Do you need your results to generalize to a population?
│
├── YES → You need a probability sample (random element)
│ │
│ ├── Do you need specific subgroups represented?
│ │ ├── YES → STRATIFIED sampling
│ │ │ (divide into strata, randomly sample within each)
│ │ └── NO → ↓
│ │
│ ├── Is the population geographically spread out?
│ │ ├── YES → CLUSTER sampling
│ │ │ (randomly select entire groups)
│ │ └── NO → ↓
│ │
│ ├── Do you have a complete list of the population?
│ │ ├── YES → SIMPLE RANDOM sampling
│ │ │ (every member has equal chance)
│ │ └── NO → SYSTEMATIC sampling
│ │ (every kth member from available list)
│ │
│ └── Always check for bias regardless of method
│
└── NO → CONVENIENCE sampling is acceptable
(but clearly state limitations — results may not generalize)
Sampling Methods Quick Reference
| Method | The Idea | Strength | Weakness |
|---|---|---|---|
| Simple Random | Everyone has equal chance | Unbiased | Need a complete list |
| Stratified | Random within defined subgroups | Guarantees representation | Must know subgroups in advance |
| Cluster | Select entire groups randomly | Cost-effective for spread-out populations | Less precise per observation |
| Convenience | Whoever is easiest to reach | Cheap and fast | Probably biased — use with extreme caution |
| Systematic | Every kth member from a list | Simple to do | Risk if list has periodic pattern |
Bias Cheat Sheet
| Type of Bias | What It Is | How to Spot It | Example |
|---|---|---|---|
| Selection bias | Sample systematically excludes groups | Ask: "Who is missing from this data?" | Phone surveys miss people without phones |
| Response bias | Questions or context influence answers | Look for leading questions, social desirability | "Don't you agree that..." |
| Nonresponse bias | Non-respondents differ from respondents | Check response rates; ask who didn't reply | Only 24% return a survey — who are the 76%? |
| Survivorship bias | Only "survivors" are visible in the data | Ask: "What am I not seeing?" | Studying bullet holes on planes that returned |
The Causal Claims Checklist
When someone says "X causes Y," ask:
- [ ] Was this an experiment or observational study?
- [ ] Was there random assignment?
- [ ] Was there a control group?
- [ ] Was blinding used?
- [ ] Can I think of a confounding variable?

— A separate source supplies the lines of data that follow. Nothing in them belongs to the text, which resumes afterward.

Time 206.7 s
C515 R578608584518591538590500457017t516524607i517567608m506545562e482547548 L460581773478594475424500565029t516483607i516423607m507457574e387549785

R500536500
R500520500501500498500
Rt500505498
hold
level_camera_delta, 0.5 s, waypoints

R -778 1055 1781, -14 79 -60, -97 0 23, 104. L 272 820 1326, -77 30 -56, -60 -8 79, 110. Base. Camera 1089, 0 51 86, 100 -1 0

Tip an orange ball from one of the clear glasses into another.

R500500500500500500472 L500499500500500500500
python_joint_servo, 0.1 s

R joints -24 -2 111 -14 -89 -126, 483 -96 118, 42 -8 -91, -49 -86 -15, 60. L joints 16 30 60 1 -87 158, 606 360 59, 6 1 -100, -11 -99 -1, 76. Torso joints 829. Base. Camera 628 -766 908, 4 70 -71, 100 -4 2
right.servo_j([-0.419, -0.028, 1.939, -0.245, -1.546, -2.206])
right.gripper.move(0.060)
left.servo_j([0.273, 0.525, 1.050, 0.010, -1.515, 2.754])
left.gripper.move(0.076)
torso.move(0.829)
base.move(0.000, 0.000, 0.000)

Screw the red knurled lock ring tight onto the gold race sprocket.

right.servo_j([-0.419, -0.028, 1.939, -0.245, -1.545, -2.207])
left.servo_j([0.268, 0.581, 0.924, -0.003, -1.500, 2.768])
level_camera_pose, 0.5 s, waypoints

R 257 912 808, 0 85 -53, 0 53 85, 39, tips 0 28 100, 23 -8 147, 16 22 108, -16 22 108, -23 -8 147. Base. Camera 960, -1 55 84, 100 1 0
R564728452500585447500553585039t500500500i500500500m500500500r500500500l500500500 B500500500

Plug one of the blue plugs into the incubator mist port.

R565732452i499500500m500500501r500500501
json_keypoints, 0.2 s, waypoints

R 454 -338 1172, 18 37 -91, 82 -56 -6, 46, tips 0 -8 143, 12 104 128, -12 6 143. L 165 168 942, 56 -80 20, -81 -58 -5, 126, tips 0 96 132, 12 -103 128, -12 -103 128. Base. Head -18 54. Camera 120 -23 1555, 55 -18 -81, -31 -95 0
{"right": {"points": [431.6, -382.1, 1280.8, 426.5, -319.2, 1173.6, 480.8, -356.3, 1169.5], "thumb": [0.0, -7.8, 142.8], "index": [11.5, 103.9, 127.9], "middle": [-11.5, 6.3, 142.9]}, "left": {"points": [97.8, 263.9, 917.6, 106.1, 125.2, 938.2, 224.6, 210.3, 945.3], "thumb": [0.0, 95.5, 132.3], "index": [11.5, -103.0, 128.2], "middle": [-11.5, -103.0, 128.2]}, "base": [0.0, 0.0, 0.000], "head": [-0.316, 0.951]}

- [ ] How was the sample selected?
- [ ] How large was the sample?
- [ ] Has this been replicated?
Rule of thumb: If fewer than 5 boxes are checked favorably, be skeptical of a causal claim.
Key Terms
| Term | Definition |
|---|---|
| Observational study | Observes without intervening |
| Experiment | Imposes a treatment to observe responses |
| Random sample | Every member has an equal selection chance |
| Stratified sampling | Random sampling within defined subgroups |
| Cluster sampling | Randomly selecting entire groups |
| Convenience sample | Sampling whoever is easiest to reach |
| Systematic sampling | Selecting every kth member |
| Bias | Systematic tendency toward wrong results in one direction |
| Confounding variable | Related to both explanatory and response variables |
| Randomization | Using chance for selection or assignment |
| Control group | Doesn't receive the treatment |
| Treatment group | Receives the treatment |
| Placebo | Inactive treatment that looks real |
| Blinding | Hiding group assignments from participants and/or researchers |
| Double-blind | Neither participants nor researchers know group assignments |
The One Thing to Remember
If you forget everything else from this chapter, remember this:
The design of a study determines what it can prove. Observational studies show association. Experiments with randomization show causation. And a biased sample — no matter how large — gives you a precise wrong answer.